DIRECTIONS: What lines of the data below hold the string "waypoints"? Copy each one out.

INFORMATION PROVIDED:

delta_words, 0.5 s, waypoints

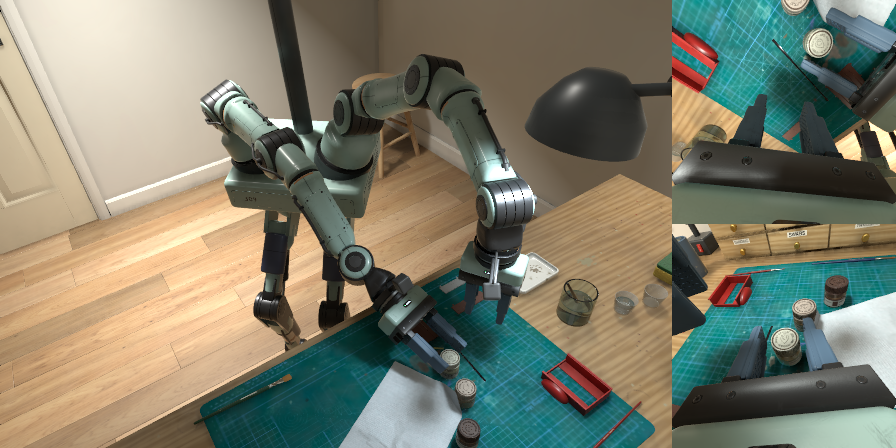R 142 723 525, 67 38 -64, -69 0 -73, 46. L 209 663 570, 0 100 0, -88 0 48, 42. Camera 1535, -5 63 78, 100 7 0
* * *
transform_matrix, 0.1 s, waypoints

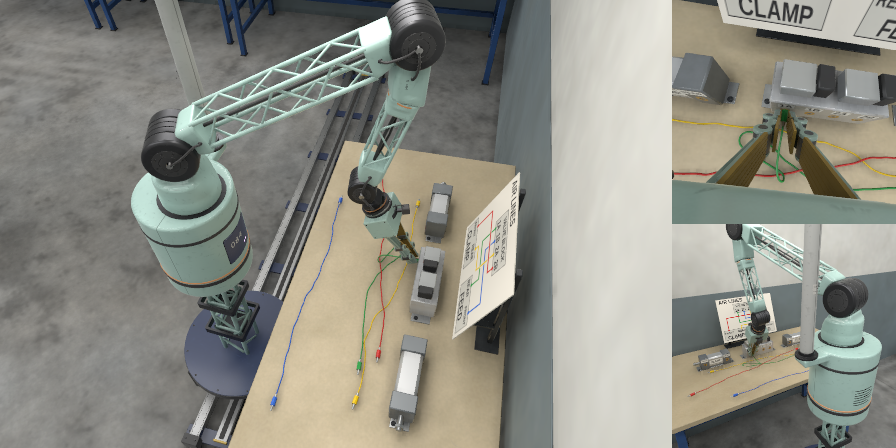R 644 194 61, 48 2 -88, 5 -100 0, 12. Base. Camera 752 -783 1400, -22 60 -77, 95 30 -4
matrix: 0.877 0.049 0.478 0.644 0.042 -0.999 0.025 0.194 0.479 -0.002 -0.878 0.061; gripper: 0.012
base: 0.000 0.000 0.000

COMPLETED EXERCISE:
delta_words, 0.5 s, waypoints
transform_matrix, 0.1 s, waypoints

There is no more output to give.